Essa ideia de compartilhar para aumentar o sentimento de coletivo também foi vista em cachorros selvagens africanos: as fêmeas rolavam na urina dos machos do grupo ao qual elas querem se unir. Da mesma forma, cachorros em um bando regularmente vão cheirar as glândulas olfativas um dos outros para sentir o cheiro deles.

É claro que há outras ideias mais estranhas.

Por exemplo, foi sugerido que cachorros e seus colegas selvagens usam cheiros fortes como repelente de insetos, apesar do uso de fezes parecer pouco apropriado para esse objetivo. Outros sugeriram que óleos nas fezes pode ajudar a tornar seus pêlos à prova d'água.
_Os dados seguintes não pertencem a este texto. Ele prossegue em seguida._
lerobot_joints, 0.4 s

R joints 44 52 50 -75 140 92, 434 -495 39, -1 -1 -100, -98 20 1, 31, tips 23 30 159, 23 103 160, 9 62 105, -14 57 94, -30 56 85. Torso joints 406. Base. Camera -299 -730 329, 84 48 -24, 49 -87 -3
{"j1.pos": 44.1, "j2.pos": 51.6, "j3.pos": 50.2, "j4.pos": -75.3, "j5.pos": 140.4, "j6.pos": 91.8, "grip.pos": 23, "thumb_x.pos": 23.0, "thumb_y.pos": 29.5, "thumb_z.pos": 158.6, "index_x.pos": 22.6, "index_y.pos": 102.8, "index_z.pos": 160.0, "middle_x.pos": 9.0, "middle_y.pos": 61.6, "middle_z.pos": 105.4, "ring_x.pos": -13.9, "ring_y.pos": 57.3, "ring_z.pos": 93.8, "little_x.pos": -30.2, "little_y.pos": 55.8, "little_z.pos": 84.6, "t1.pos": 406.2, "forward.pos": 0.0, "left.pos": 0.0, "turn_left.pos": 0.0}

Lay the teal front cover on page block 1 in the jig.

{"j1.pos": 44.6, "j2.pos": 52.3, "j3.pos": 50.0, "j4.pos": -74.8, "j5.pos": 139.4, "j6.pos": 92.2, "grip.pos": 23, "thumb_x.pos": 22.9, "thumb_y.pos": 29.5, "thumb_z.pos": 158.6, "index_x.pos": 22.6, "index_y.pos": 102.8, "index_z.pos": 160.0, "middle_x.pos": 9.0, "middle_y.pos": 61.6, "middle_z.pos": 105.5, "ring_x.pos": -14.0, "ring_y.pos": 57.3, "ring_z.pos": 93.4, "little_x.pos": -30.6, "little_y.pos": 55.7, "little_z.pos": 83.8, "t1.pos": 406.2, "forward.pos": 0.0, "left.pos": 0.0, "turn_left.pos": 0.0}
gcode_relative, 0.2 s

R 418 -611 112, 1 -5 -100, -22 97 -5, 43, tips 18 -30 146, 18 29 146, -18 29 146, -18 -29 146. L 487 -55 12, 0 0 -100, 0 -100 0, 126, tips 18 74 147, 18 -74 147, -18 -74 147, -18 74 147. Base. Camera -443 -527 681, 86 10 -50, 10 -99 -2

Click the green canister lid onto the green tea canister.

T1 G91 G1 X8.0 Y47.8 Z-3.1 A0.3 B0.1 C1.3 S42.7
Eles também podem estar usando os odores fortes da mesma forma que nós humanos usamos perfume, sugere Robert Reppy e Krystal Parks. Essa ideia também foi levantada pelo especialista em comportamento animal Michael Fox em seu livro Dog Body, Dog Mind ("Corpo de Cão, Mente de Cão", em tradução livre). Fox sugere que um pouco de perfume pode ajudar a desencorajar um animal a buscar cheiros desagradáveis.

Já o psicólogo canino Stanley Coren acredita que pode ser uma tentativa de ter uma sensação extrema. Ele sugere que é "uma expressão do mesmo sentido infame de estética que faz os humanos usarem camisas havaianas extremamente coloridas".

Isso parece uma sugestão levantada por leitores como Frances Mahan no Facebook: a de que cachorros simplesmente curtem rolar sobre fezes.

Qualquer um que tenha assistido à reação feliz do seu cachorro depois que ele rolou sobre algo nojento pode entender esse comentário.